In the wake of the shooting death of UnitedHealthcare CEO Brian Thompson, a focus emerged on health insurance denial of medical care and certain other business practices trolls on social media and industry critics including some in Congress who wants to see reforms. However, reforms, if they happen at all, are unlikely to come into effect in 2025.
But in the near term, UnitedHealth’s UnitedHealthcare business, along with industry rivals including Centene, Humana, Elevance Health and CVS Health’s Aetna health insurance unit, face challenges in their government-funded operations, including Medicaid coverage for poor Americans and Medicare Advantage benefits for Americans 65 and older. .
Take a report from Fitch Ratings on Friday, who said prices charged by states hiring health insurers to administer Medicaid benefits “will continue to challenge America’s health insurers.”
“Pressure on Medicaid margins could persist into the first half of 25, but rate-setting discussions with states should ultimately include a higher level of discernment,” Fitch analysts said about the first half of 2025. “Recent commentary from health insurers with exposure to the Medicaid market has highlighted concerns about the inadequate rates paid to them per Medicaid beneficiary relative to average healthcare costs, resulting in margin pressure on a product that is already relatively generates small margins.”
The price pressure from state Medicaid programs seeking to keep costs under control comes as health insurers have already seen higher costs as Americans receive more care now that the Covid-19 pandemic has passed.
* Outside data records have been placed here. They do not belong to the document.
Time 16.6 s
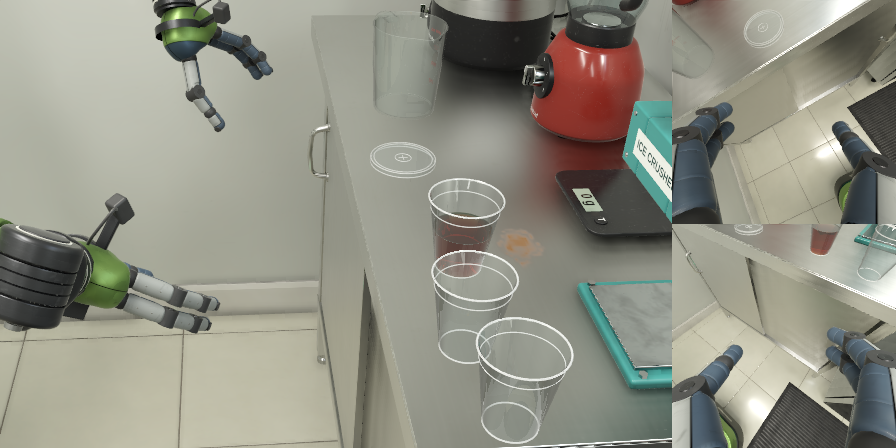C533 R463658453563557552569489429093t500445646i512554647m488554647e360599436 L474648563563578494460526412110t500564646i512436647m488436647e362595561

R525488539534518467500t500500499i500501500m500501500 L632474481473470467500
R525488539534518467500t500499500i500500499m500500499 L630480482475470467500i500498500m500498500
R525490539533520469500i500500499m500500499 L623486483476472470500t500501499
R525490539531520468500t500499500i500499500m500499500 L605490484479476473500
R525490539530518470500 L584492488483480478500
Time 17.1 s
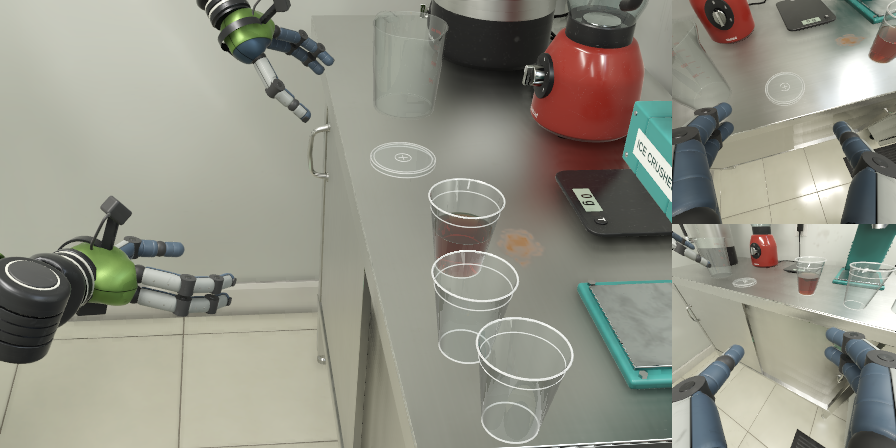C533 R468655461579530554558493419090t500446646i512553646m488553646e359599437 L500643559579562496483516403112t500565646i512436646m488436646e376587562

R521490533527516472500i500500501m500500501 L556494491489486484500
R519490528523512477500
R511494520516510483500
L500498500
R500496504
This trend has been seen in both Medicaid and Medicare Advantage, Fitch said.
The seven largest publicly traded health insurers are expected to have an annual medical care ratio (MCR), the percentage of premium revenue that goes to medical costs, of nearly 86% by 2024, according to Fitch. UnitedHealthcare’s medical care ratio was 85.2% for the third quarter of this year, compared to 82.3% last year,” UnitedHealth said. reported for UnitedHealthcare in October.
For most of the past decade, this rate has been between 82% and 84% for the top health insurers, according to Fitch data.
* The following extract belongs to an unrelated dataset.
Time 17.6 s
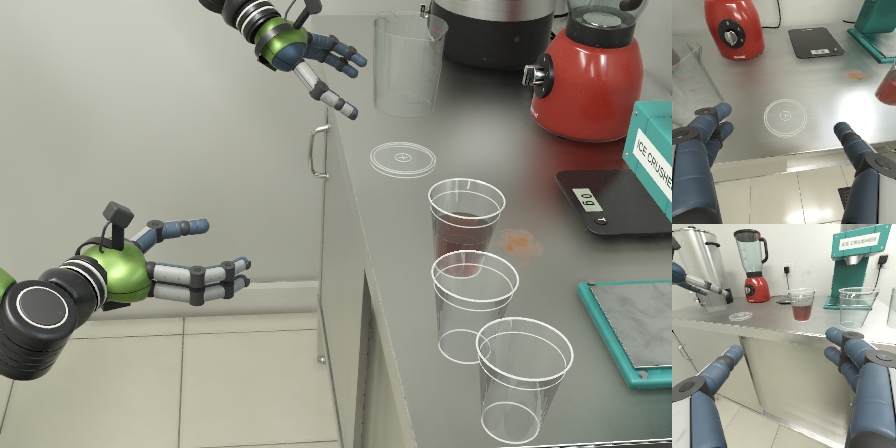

“Weaker combined operating performance for the seven largest publicly traded health insurers (year-over-year) through (the first nine months of 2024) primarily reflected continued increases in healthcare service utilization among seniors and higher acuity in the remaining Medicaid population upon completion of the redetermination process,” Fitch said.
Still, companies like UnitedHealth Group, Humana and CVS Health have large and growing businesses that also provide medical care, which could somewhat blunt the impact of rising costs in their health insurance businesses.
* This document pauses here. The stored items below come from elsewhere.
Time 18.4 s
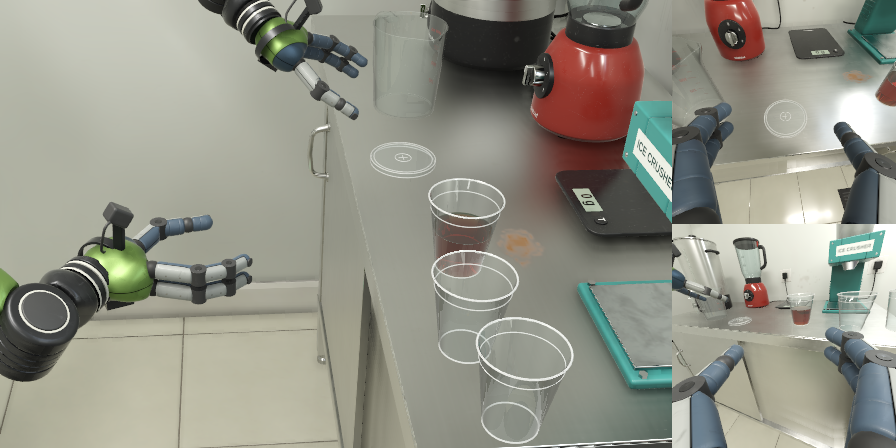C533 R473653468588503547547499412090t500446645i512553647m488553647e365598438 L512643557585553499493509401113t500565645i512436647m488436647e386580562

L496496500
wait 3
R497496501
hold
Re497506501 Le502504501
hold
“Increasing medical claims ratios in 2024 were modestly offset by lower administrative ratios and stronger investment income as higher market interest rates continue to permeate insurers’ generally high-quality, short-term bond portfolios.” Fitch said. “Business diversification at some health insurers across insurance products, provider assets and pharmacy benefit management also continues to mitigate the impact of increased healthcare utilization.”